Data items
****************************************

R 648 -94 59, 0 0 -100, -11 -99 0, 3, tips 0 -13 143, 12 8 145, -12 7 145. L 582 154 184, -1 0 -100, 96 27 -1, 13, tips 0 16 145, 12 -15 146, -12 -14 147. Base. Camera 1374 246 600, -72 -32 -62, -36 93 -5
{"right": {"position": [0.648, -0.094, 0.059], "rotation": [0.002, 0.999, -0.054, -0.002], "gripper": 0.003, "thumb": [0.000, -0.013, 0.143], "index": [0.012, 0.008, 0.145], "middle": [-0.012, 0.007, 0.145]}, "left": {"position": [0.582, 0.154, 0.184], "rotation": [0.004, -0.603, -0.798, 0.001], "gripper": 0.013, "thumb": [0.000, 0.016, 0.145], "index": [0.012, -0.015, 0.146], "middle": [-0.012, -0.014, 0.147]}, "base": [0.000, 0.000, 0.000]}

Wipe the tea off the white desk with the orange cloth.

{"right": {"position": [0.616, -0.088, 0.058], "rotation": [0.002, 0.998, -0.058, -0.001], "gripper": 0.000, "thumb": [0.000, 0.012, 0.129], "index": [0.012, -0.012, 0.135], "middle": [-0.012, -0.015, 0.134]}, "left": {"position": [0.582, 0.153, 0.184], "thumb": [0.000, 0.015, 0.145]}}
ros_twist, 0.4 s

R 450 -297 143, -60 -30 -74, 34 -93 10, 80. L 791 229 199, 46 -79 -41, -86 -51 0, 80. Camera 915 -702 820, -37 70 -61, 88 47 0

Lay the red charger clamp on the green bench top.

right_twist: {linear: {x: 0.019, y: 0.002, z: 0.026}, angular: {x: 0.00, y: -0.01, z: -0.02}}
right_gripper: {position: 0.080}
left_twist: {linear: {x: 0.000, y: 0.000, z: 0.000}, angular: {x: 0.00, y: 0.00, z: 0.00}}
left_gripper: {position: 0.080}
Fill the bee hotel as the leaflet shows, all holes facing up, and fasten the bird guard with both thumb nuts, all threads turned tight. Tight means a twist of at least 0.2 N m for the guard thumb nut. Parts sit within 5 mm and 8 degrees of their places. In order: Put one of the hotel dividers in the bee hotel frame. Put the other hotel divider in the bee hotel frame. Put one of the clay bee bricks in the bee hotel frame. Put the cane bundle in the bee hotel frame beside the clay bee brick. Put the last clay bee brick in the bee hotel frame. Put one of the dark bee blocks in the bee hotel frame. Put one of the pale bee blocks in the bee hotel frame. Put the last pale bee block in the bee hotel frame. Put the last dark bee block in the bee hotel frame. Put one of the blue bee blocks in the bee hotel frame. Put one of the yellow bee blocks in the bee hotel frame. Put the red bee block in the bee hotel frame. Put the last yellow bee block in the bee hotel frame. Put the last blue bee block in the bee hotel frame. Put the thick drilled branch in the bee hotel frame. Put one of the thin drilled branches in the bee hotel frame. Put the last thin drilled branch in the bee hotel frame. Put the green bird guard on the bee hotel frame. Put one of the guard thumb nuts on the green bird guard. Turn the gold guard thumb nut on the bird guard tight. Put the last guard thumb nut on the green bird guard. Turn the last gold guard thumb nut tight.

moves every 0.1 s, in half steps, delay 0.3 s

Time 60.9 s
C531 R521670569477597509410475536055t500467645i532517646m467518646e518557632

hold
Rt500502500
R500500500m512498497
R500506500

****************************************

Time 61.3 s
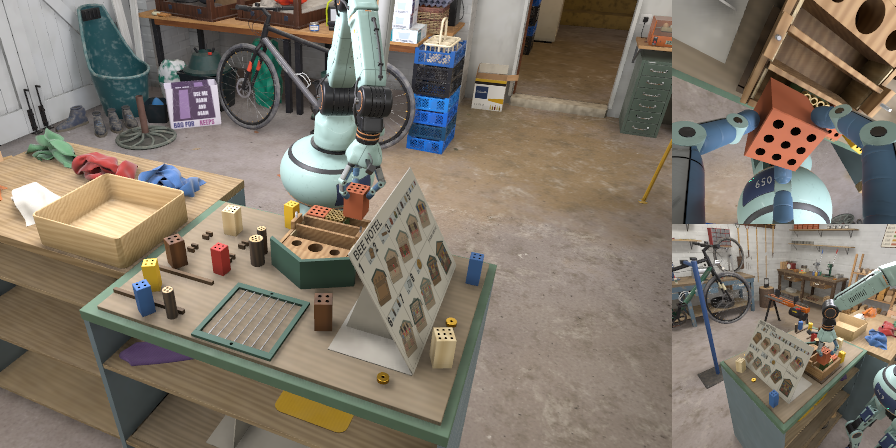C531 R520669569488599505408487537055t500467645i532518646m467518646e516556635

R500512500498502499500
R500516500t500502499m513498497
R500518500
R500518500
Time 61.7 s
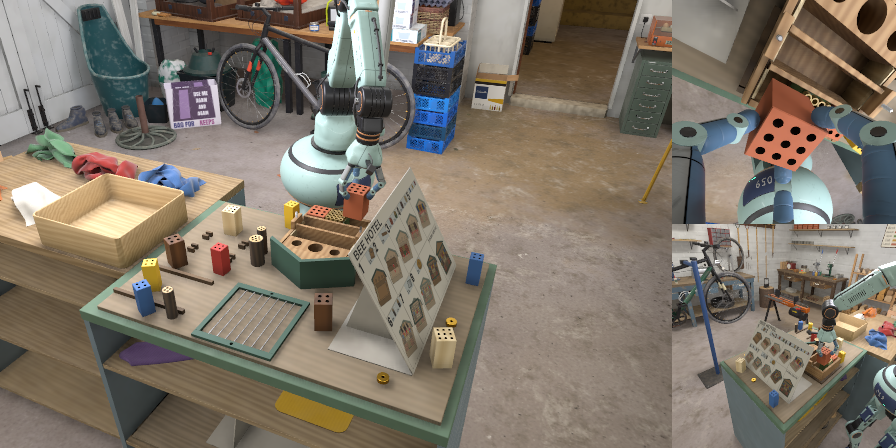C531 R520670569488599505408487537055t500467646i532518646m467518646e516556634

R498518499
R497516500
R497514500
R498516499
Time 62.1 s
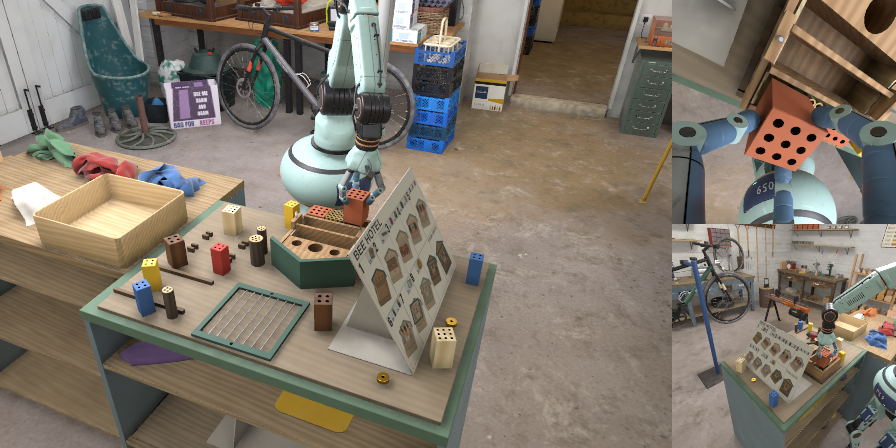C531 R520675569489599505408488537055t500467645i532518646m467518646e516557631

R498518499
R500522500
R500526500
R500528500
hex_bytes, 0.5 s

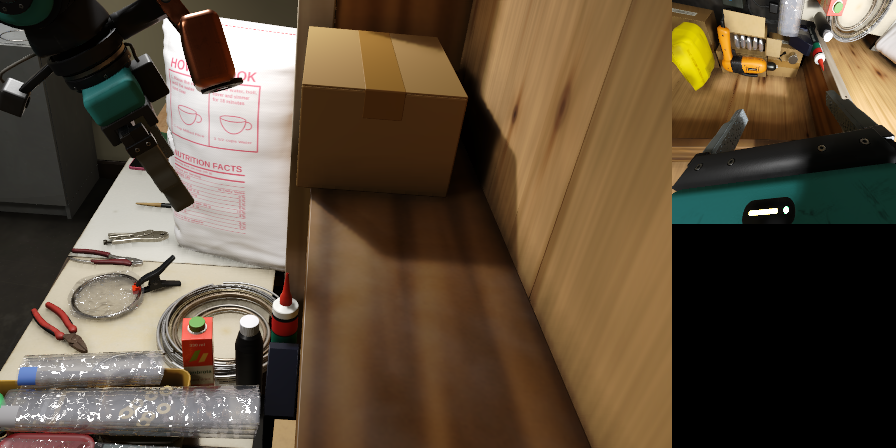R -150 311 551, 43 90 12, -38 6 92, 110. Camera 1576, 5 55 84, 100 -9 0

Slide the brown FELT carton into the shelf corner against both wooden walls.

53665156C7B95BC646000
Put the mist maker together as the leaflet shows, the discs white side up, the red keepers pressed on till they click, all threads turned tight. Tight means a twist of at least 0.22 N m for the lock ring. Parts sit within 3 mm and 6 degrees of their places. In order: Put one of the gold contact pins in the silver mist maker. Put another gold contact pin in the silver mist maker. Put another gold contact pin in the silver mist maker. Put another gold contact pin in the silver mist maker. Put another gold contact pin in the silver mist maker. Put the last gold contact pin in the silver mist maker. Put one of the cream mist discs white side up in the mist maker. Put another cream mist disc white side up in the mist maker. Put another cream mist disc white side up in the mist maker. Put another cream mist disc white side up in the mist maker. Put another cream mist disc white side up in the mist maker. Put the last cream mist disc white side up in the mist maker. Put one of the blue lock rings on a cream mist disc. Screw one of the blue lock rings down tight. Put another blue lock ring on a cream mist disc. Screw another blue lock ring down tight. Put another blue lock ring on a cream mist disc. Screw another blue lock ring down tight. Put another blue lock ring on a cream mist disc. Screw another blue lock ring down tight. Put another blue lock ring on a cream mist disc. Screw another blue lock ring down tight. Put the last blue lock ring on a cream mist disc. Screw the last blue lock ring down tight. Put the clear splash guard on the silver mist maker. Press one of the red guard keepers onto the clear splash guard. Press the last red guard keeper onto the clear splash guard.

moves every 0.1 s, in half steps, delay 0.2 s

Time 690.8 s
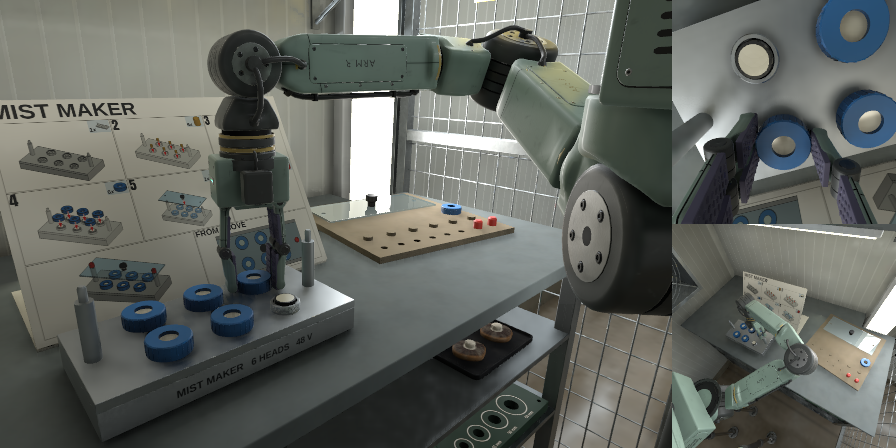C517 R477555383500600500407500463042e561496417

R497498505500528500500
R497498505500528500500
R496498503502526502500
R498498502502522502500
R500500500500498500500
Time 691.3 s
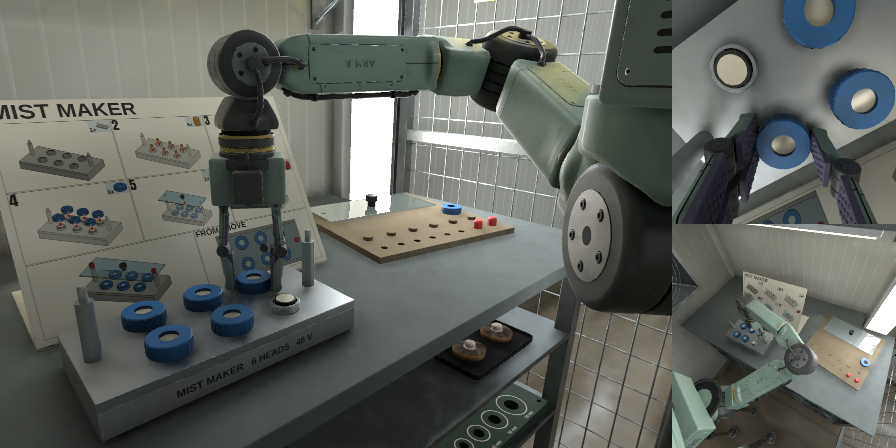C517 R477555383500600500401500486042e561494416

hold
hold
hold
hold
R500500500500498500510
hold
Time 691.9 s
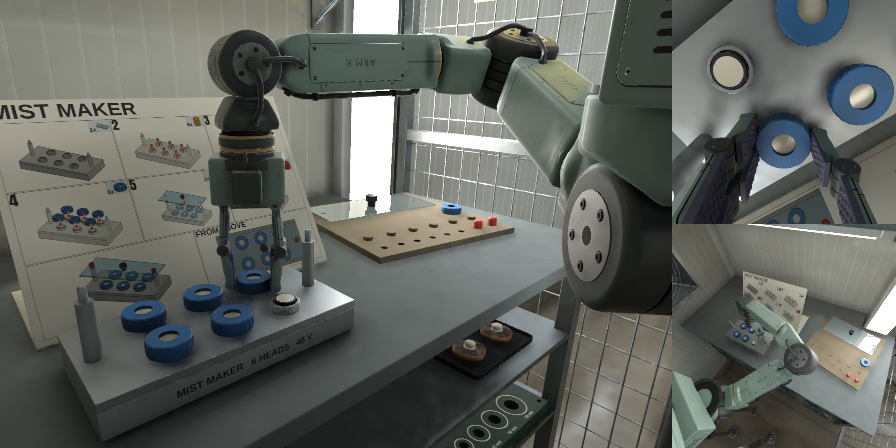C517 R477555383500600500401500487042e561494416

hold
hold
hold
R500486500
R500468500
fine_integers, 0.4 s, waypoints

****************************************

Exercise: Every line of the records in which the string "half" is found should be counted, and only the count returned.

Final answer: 2